In that moment, it felt as though everything from my past that had been chaining me down and holding me back evaporated into the air like steam on a hot day. Whatever either of us had been, or whatever had happened to us just wasn’t important anymore. I wasn’t an orphaned teen dad who’d had to wait tables just to barely make ends meet anymore. I was Karter Morrison’s mate. We had one beautiful, amazing kid together, and pretty soon we’d have two. To start, anyway.
I pulled his face down to mine for a long, deep kiss. He wrapped his arms around my waist, pulling me into him. We both forgot where we were, lost in the feeling of each other, until I heard a disgusted noise from behind us. I whipped around to see Ty making a melodramatic expression of repulsion.
“Can you guys puh-leezehurry up!? Mrs. Farrah says we can’t open the cookies until you come back!”
I giggled, biting my lip. “Sorry, baby. We’ll be right in.”
He sighed the sigh of a child who valued cookies far more than kissing, before marching off.
“We better go back inside before he starts an anti-kissing crusade,” Karter remarked, grinning.
“Sounds like it,” I said.
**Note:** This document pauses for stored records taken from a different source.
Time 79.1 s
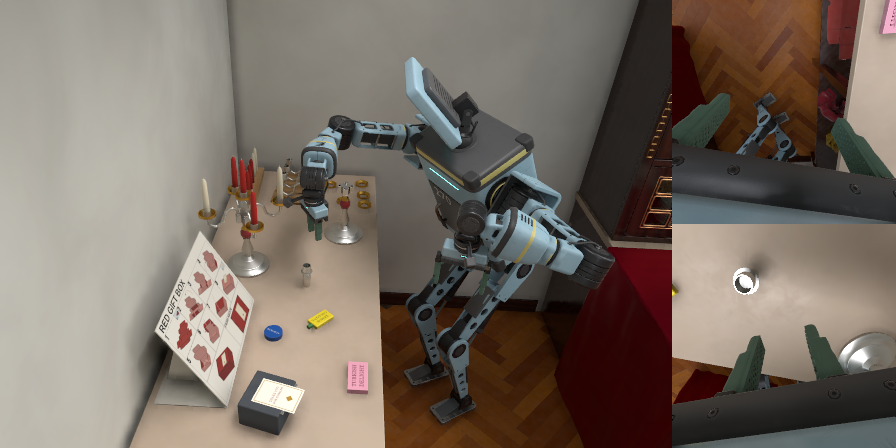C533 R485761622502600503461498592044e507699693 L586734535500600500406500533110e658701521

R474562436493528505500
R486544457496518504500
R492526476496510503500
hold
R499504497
Part of me, a big part, wanted to stay out for just a few more minutes, wallowing in Karter’s love and affection. But I threaded my fingers through his and let him lead me back in. It was only fair.
After all, we had the rest of our lives for that.
TY
WARM RAYS OFsun beamed down on my skin, and the sounds of kids’ laughter and splashing flowed into my ears. The tangy mineral scent of sunscreen wafted around in the air, right up into my nose.
Summer was awesome for everybody, but I was pretty sure it was more awesome for me than most. Basically every aspect of my life was more awesome than it was for most. Not a flex, just a statement of fact.
My final year of high school was done and over with, and I’d already been accepted to my first choice college. It was close, so I wouldn’t need to live on campus, a huge relief to my clingy, hovering parents. Most of my friends were scrambling to attend college out of state, but I had nothing to run away from. A lot of their parents had pushed them to go into certain fields, but mine had never pressured me.
I’d nab a bachelor’s in biology, and throw in zoology courses for good measure. I wasn’t exactly sure yet where I would go for my doctorate in veterinary medicine, since I’d need to find somewhere that offered avian treatment curriculum, but I’d cross that bridge when I got there. Eventually, when I was old and worn out from a trillion hours of schooling and internships and residency, I’d open my own private practice. In other words, I would be a veterinarian for exotic fowl. Ducks and geese.
“Ty?” My omega dad waved a hand in front of my face to get my attention. “Did you hear me?”
“Ah, no, sorry,” I apologized, grinning. “I was kind of spacing out, sorry.”
“I asked if you want a glass of this lemonade.”
“Yeah, I’ll take one.”
Our pool was huge, built into a giant deck with tables and chairs shaded by umbrellas and an actual bar my parents kept alcohol and fruit and stuff in to make cocktails or juice drinks while we all lounged out here.
My alpha dad, or Pop as I’d gotten into the habit of calling him after my sister had started as a toddler, stood behind him as he sliced up a lemon. His muscular arms were around my dad’s waist, but his attention was on my sisters in the pool. They were great swimmers, but he was pretty protective of us.
When my dad hissed and dropped the knife, letting it clatter to the surface of the bar, my pop’s attention was yanked down to a small cut on his finger. A tiny droplet of blood surfaced there.
“You’re hurt?” He asked in a demanding voice, as if my dad had accidentally sliced his arm off with the tiny paring knife.
“Not really,” Dad answered him with a light laugh, wiggling his still intact fingers as proof. “It’s just a little nick.”
“I’ll get a bandage for you,” he insisted. “Ty, watch your sisters.”
“Yeah, Pop,” I agreed, but knew I would only glance over to them every once in awhile. Their constant shrieks of laughter were a pretty good indication they probably weren’t drowning. Once he was in the house, I tilted my head with a grin. “Should I call an ambulance?”
My dad giggled, shaking his head. When he laughed like that, he looked really young. “You know how he is.”
“Yeah, I know.”
When you were a kid, all adults were big. I’d never really understood how small and delicate my dad was, until I’d hit puberty and presented as an alpha. Now at 5’11, I was alreadymore than half a foot taller than him. It hadn’t occurred to me back then, when it was just the two of us, how scary it must have been for him to do everything all alone. But if he had been scared, he’d never shown it to me.
I didn’t remember a lot of my childhood from before my pop had come. But I remembered everything getting way better after that, and my dad pretty much never being sad anymore. They were inseparable now, and hardly ever argued about anything.
I hoped that when I found my fated omega, I could make them as happy and secure as my pop made my dad. Not that I was really in the market or anything. As nice as it seemed, I kind of wanted to have a life first before all that.
My dad sighed as a cool breeze whipped through, stirring his bangs. “We should have a barbecue soon. We’ll invite everyone.”